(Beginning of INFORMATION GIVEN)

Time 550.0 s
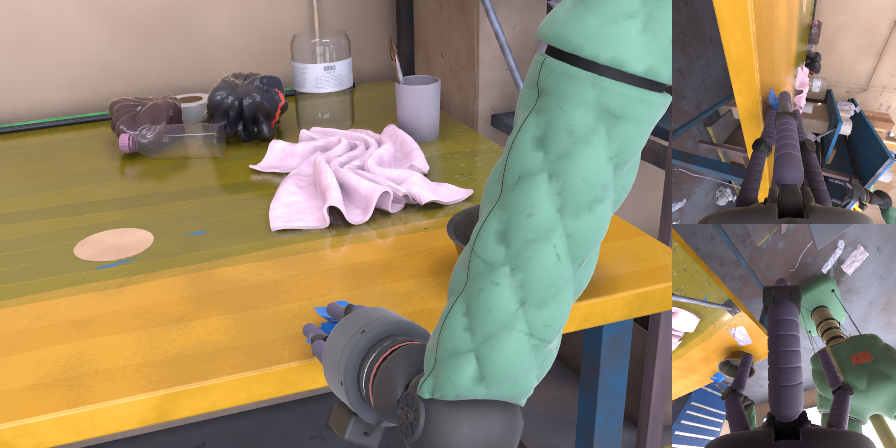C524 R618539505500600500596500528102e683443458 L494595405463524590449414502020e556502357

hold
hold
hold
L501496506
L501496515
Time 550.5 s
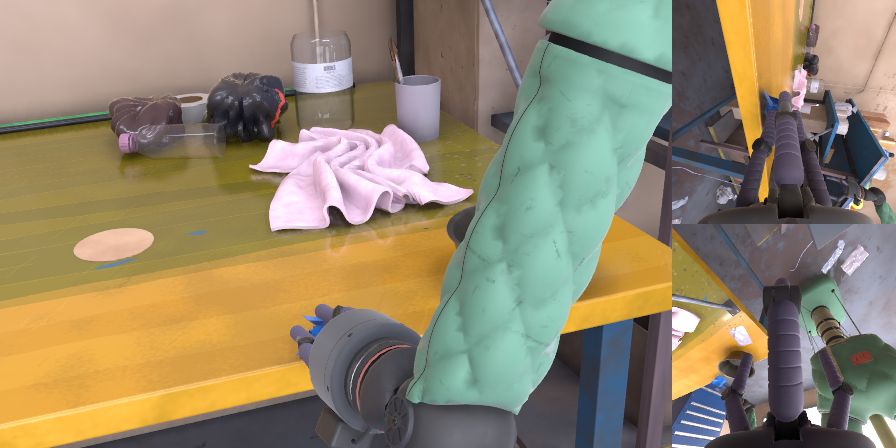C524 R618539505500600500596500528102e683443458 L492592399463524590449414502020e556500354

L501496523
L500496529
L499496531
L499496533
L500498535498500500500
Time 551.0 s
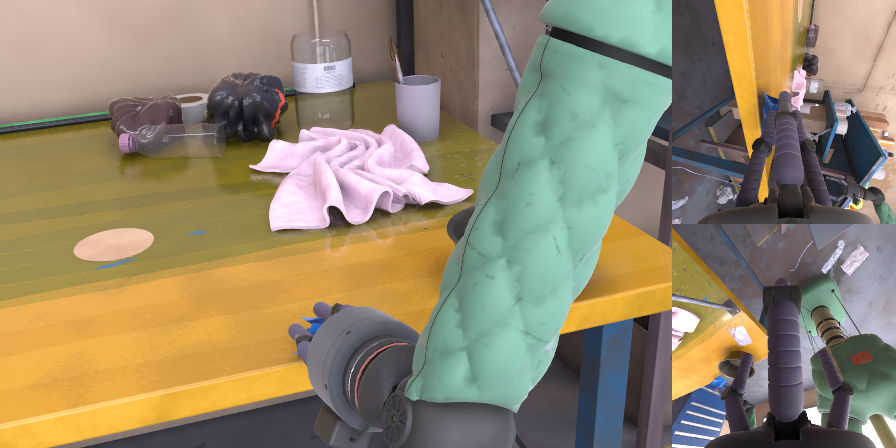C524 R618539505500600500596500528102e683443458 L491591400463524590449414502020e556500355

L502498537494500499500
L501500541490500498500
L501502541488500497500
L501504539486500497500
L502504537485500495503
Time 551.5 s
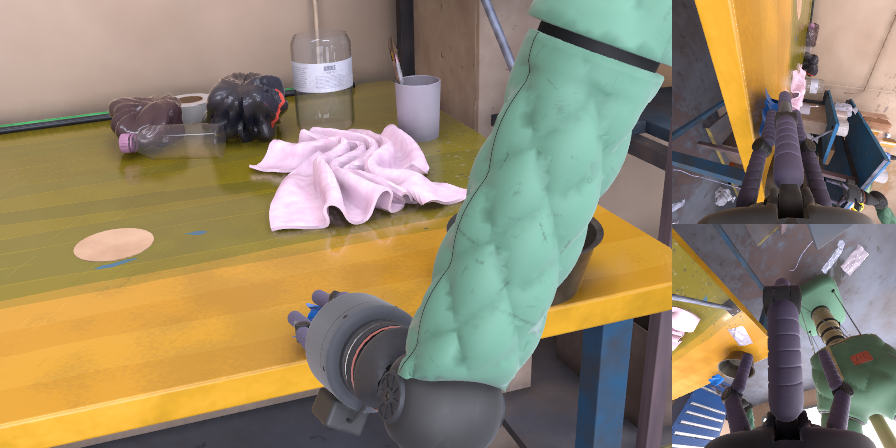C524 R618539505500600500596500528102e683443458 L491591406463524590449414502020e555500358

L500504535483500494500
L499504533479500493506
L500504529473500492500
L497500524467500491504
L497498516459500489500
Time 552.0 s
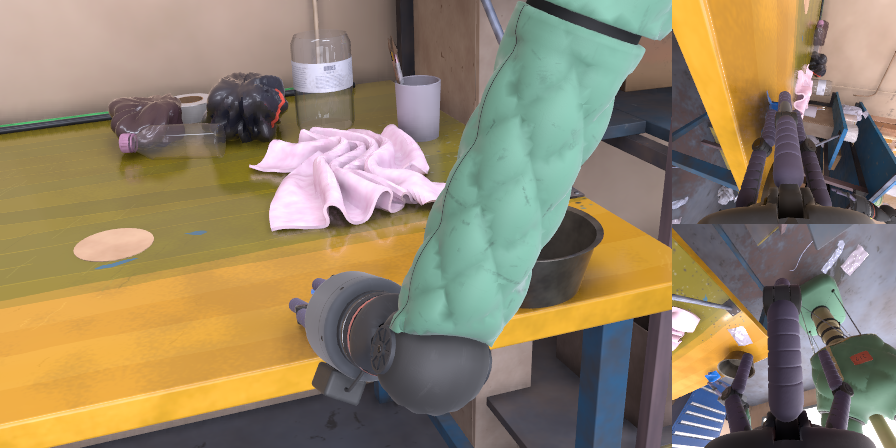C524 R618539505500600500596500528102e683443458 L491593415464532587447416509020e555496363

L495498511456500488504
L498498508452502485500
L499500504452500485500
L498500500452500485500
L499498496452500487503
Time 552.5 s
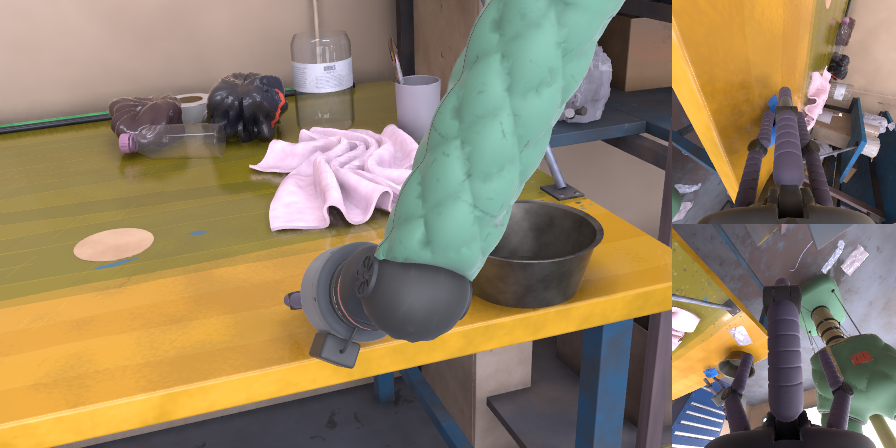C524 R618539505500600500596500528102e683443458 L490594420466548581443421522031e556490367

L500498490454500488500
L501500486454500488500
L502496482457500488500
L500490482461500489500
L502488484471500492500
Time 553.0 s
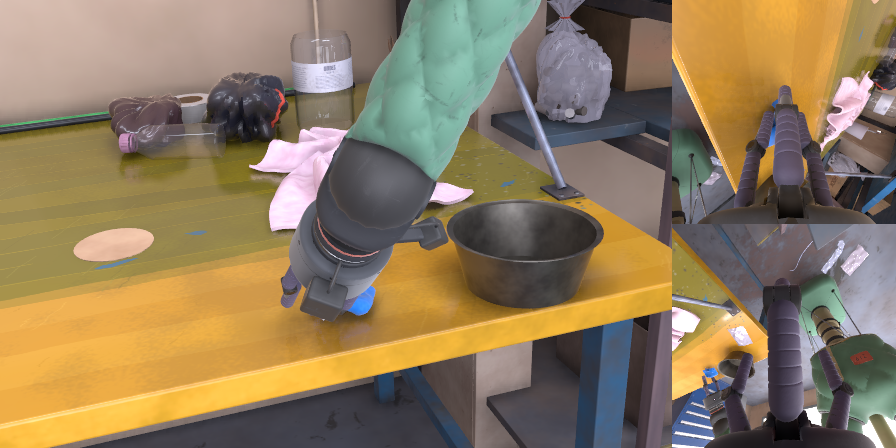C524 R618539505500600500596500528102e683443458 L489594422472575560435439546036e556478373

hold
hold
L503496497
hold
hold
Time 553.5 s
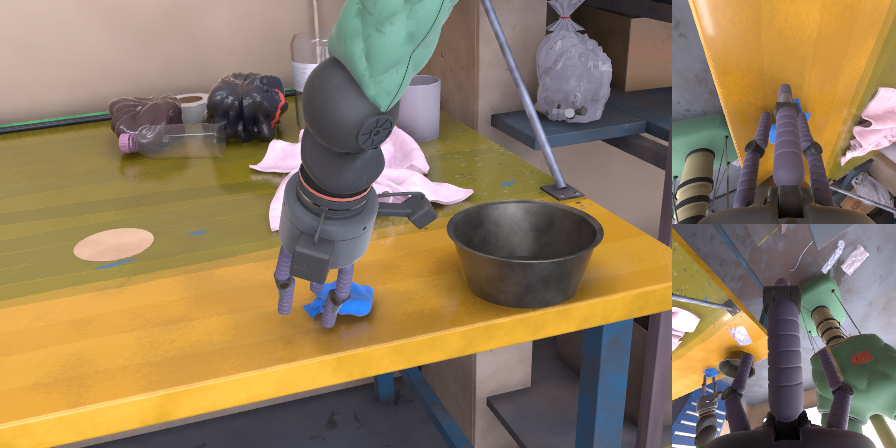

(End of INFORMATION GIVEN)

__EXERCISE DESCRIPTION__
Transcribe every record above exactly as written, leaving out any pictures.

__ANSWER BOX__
Time 550.0 s
C524 R618539505500600500596500528102e683443458 L494595405463524590449414502020e556502357

hold
hold
hold
L501496506
L501496515
Time 550.5 s
C524 R618539505500600500596500528102e683443458 L492592399463524590449414502020e556500354

L501496523
L500496529
L499496531
L499496533
L500498535498500500500
Time 551.0 s
C524 R618539505500600500596500528102e683443458 L491591400463524590449414502020e556500355

L502498537494500499500
L501500541490500498500
L501502541488500497500
L501504539486500497500
L502504537485500495503
Time 551.5 s
C524 R618539505500600500596500528102e683443458 L491591406463524590449414502020e555500358

L500504535483500494500
L499504533479500493506
L500504529473500492500
L497500524467500491504
L497498516459500489500
Time 552.0 s
C524 R618539505500600500596500528102e683443458 L491593415464532587447416509020e555496363

L495498511456500488504
L498498508452502485500
L499500504452500485500
L498500500452500485500
L499498496452500487503
Time 552.5 s
C524 R618539505500600500596500528102e683443458 L490594420466548581443421522031e556490367

L500498490454500488500
L501500486454500488500
L502496482457500488500
L500490482461500489500
L502488484471500492500
Time 553.0 s
C524 R618539505500600500596500528102e683443458 L489594422472575560435439546036e556478373

hold
hold
L503496497
hold
hold
Time 553.5 s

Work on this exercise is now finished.